Ho partecipato a decine di manifestazioni oceaniche contro la guerra e non sono servite a niente, non hanno spostato di una virgola l'assetto geopolitico di un mondo dominato da logiche di dominio e mercantili. Non mi sottrarrò all'ennesimo rito pacifista, ma solo per senso etico e non per convinzione politica.

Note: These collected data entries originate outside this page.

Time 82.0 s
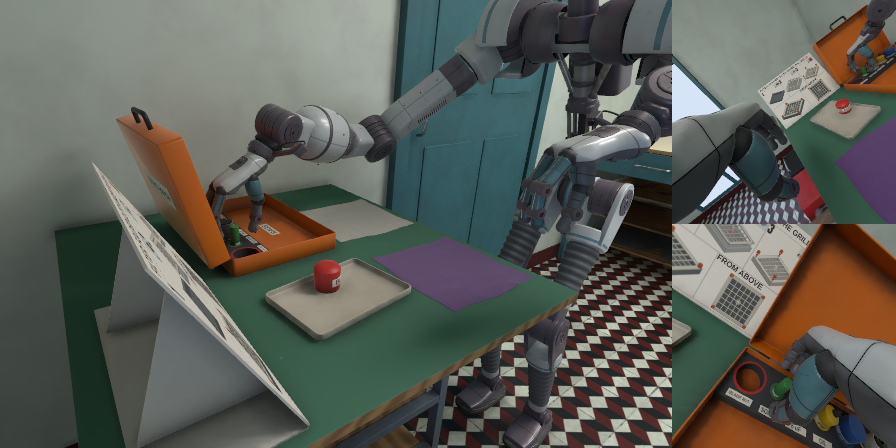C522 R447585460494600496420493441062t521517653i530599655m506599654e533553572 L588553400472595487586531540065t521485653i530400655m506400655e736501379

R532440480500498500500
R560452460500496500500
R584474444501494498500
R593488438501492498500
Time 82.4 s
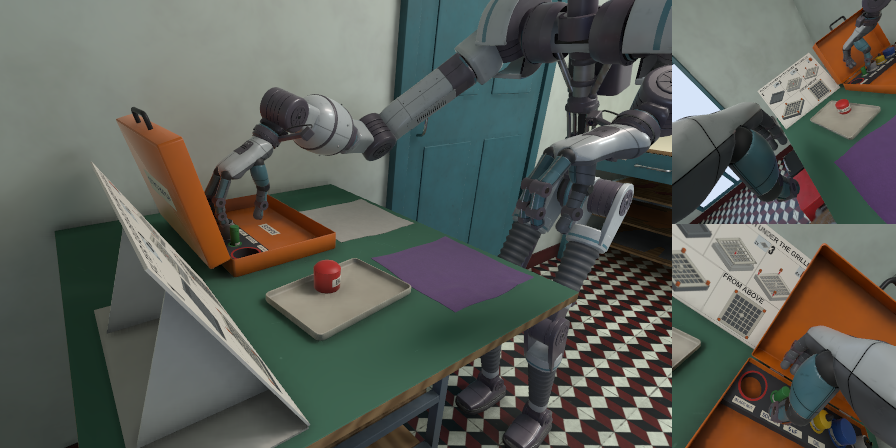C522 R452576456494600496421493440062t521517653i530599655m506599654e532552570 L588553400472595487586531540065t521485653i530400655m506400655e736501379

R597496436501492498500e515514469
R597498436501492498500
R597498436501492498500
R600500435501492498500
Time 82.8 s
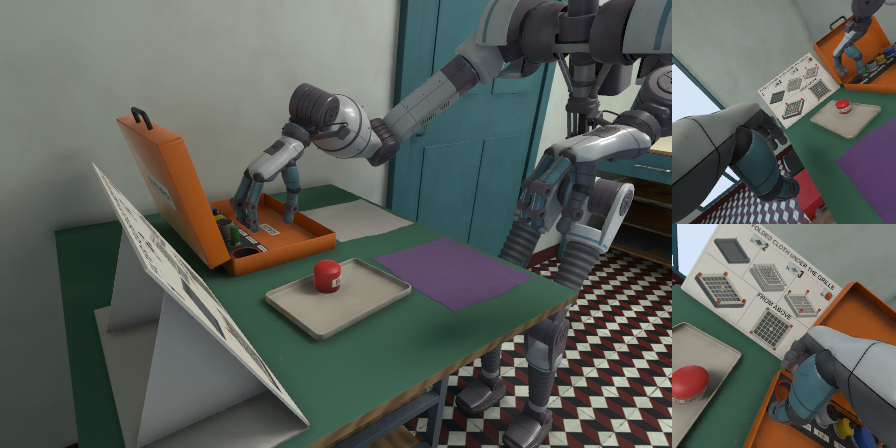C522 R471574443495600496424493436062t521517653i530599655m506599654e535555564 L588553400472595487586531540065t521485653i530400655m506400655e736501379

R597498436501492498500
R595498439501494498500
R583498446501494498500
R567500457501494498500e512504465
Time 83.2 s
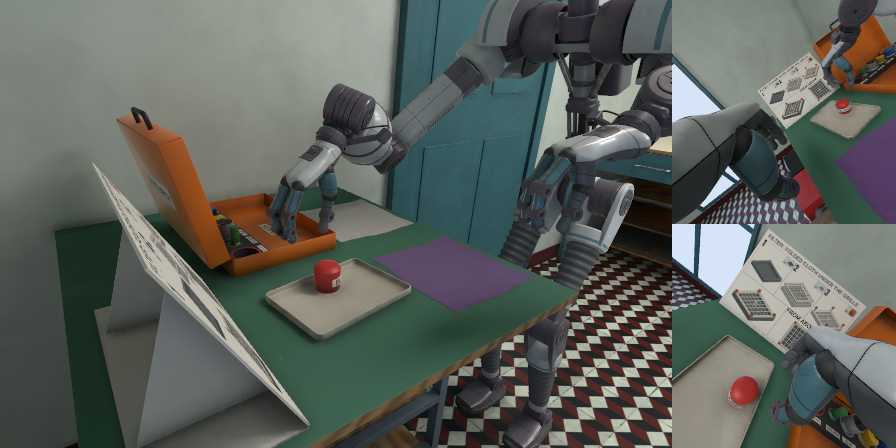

Sono da tempo convinto che per contrastare la guerra serva un contropotere e non il cuore ferito delle moltitudini o la loro generosità. L'aporia del potere è snervante. In pratica sappiamo che ci occorre potere, ma temiamo il suo lato oscuro. Eppure dobbiamo deciderci (le moltitudini? Il movimento? Gli intellettuali? Il popolo?) a metterci ingioco e a pensare a un organismo strutturato e ben organizzato con un'articolazione transanazionale in grado di incidere sulle decisioni dei governi e dare una direzione diversa alla politica.
Non c'è altro modo e dopo millenni di storia dovremmo essere maturi, tanto da immaginare di essere capaci di evitare il rischio di vederci risucchiati da un sistema che va abbattuto.